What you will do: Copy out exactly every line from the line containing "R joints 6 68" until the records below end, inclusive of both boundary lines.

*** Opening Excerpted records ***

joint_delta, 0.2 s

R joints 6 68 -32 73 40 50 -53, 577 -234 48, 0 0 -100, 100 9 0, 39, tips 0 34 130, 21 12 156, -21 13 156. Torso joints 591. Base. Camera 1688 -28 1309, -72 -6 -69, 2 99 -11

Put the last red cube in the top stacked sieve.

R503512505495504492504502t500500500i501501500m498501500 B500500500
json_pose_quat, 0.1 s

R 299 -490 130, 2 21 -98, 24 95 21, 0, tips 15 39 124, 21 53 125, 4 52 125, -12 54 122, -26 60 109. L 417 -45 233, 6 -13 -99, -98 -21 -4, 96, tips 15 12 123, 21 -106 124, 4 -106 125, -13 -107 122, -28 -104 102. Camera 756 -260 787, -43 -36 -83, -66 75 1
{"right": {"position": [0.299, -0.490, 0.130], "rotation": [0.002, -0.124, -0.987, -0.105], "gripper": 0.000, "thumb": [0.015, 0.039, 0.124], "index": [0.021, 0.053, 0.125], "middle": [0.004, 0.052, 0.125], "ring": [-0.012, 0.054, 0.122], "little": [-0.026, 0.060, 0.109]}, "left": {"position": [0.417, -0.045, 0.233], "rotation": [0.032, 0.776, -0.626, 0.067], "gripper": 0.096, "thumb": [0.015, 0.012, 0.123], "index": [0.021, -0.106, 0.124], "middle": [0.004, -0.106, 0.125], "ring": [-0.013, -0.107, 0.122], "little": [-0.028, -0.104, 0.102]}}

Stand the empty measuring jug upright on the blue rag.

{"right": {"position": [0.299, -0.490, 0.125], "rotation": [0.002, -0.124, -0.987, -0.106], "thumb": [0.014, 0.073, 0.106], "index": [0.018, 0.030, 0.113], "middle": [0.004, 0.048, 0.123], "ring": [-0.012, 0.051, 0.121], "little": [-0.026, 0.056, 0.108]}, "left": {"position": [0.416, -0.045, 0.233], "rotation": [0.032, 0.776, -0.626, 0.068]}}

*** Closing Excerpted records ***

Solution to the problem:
R joints 6 68 -32 73 40 50 -53, 577 -234 48, 0 0 -100, 100 9 0, 39, tips 0 34 130, 21 12 156, -21 13 156. Torso joints 591. Base. Camera 1688 -28 1309, -72 -6 -69, 2 99 -11

Put the last red cube in the top stacked sieve.

R503512505495504492504502t500500500i501501500m498501500 B500500500
json_pose_quat, 0.1 s

R 299 -490 130, 2 21 -98, 24 95 21, 0, tips 15 39 124, 21 53 125, 4 52 125, -12 54 122, -26 60 109. L 417 -45 233, 6 -13 -99, -98 -21 -4, 96, tips 15 12 123, 21 -106 124, 4 -106 125, -13 -107 122, -28 -104 102. Camera 756 -260 787, -43 -36 -83, -66 75 1
{"right": {"position": [0.299, -0.490, 0.130], "rotation": [0.002, -0.124, -0.987, -0.105], "gripper": 0.000, "thumb": [0.015, 0.039, 0.124], "index": [0.021, 0.053, 0.125], "middle": [0.004, 0.052, 0.125], "ring": [-0.012, 0.054, 0.122], "little": [-0.026, 0.060, 0.109]}, "left": {"position": [0.417, -0.045, 0.233], "rotation": [0.032, 0.776, -0.626, 0.067], "gripper": 0.096, "thumb": [0.015, 0.012, 0.123], "index": [0.021, -0.106, 0.124], "middle": [0.004, -0.106, 0.125], "ring": [-0.013, -0.107, 0.122], "little": [-0.028, -0.104, 0.102]}}

Stand the empty measuring jug upright on the blue rag.

{"right": {"position": [0.299, -0.490, 0.125], "rotation": [0.002, -0.124, -0.987, -0.106], "thumb": [0.014, 0.073, 0.106], "index": [0.018, 0.030, 0.113], "middle": [0.004, 0.048, 0.123], "ring": [-0.012, 0.051, 0.121], "little": [-0.026, 0.056, 0.108]}, "left": {"position": [0.416, -0.045, 0.233], "rotation": [0.032, 0.776, -0.626, 0.068]}}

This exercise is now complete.